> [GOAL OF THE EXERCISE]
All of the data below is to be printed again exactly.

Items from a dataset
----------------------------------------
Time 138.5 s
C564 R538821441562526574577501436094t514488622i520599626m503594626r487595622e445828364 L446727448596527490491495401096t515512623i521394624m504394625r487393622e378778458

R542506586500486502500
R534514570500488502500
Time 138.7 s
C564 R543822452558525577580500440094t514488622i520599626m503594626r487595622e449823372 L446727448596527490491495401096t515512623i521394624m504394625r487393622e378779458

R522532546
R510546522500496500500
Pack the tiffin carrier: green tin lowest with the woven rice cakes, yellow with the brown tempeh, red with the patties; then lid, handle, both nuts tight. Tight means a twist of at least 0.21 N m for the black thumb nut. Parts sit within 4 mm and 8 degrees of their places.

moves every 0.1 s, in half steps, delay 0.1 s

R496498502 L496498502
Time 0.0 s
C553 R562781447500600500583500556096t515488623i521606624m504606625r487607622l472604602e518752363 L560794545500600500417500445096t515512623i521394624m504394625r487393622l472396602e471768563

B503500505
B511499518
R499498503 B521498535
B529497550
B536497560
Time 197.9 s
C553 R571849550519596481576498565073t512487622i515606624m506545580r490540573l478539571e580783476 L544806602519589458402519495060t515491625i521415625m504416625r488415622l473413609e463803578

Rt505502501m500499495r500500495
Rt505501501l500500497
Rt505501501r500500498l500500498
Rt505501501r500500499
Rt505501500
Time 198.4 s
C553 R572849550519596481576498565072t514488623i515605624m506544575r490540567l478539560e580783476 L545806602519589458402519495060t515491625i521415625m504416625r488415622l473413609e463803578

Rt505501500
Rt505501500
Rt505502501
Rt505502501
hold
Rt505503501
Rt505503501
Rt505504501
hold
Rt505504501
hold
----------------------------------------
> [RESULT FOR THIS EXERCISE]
Time 138.5 s
C564 R538821441562526574577501436094t514488622i520599626m503594626r487595622e445828364 L446727448596527490491495401096t515512623i521394624m504394625r487393622e378778458

R542506586500486502500
R534514570500488502500
Time 138.7 s
C564 R543822452558525577580500440094t514488622i520599626m503594626r487595622e449823372 L446727448596527490491495401096t515512623i521394624m504394625r487393622e378779458

R522532546
R510546522500496500500
Pack the tiffin carrier: green tin lowest with the woven rice cakes, yellow with the brown tempeh, red with the patties; then lid, handle, both nuts tight. Tight means a twist of at least 0.21 N m for the black thumb nut. Parts sit within 4 mm and 8 degrees of their places.

moves every 0.1 s, in half steps, delay 0.1 s

R496498502 L496498502
Time 0.0 s
C553 R562781447500600500583500556096t515488623i521606624m504606625r487607622l472604602e518752363 L560794545500600500417500445096t515512623i521394624m504394625r487393622l472396602e471768563

B503500505
B511499518
R499498503 B521498535
B529497550
B536497560
Time 197.9 s
C553 R571849550519596481576498565073t512487622i515606624m506545580r490540573l478539571e580783476 L544806602519589458402519495060t515491625i521415625m504416625r488415622l473413609e463803578

Rt505502501m500499495r500500495
Rt505501501l500500497
Rt505501501r500500498l500500498
Rt505501501r500500499
Rt505501500
Time 198.4 s
C553 R572849550519596481576498565072t514488623i515605624m506544575r490540567l478539560e580783476 L545806602519589458402519495060t515491625i521415625m504416625r488415622l473413609e463803578

Rt505501500
Rt505501500
Rt505502501
Rt505502501
hold
Rt505503501
Rt505503501
Rt505504501
hold
Rt505504501
hold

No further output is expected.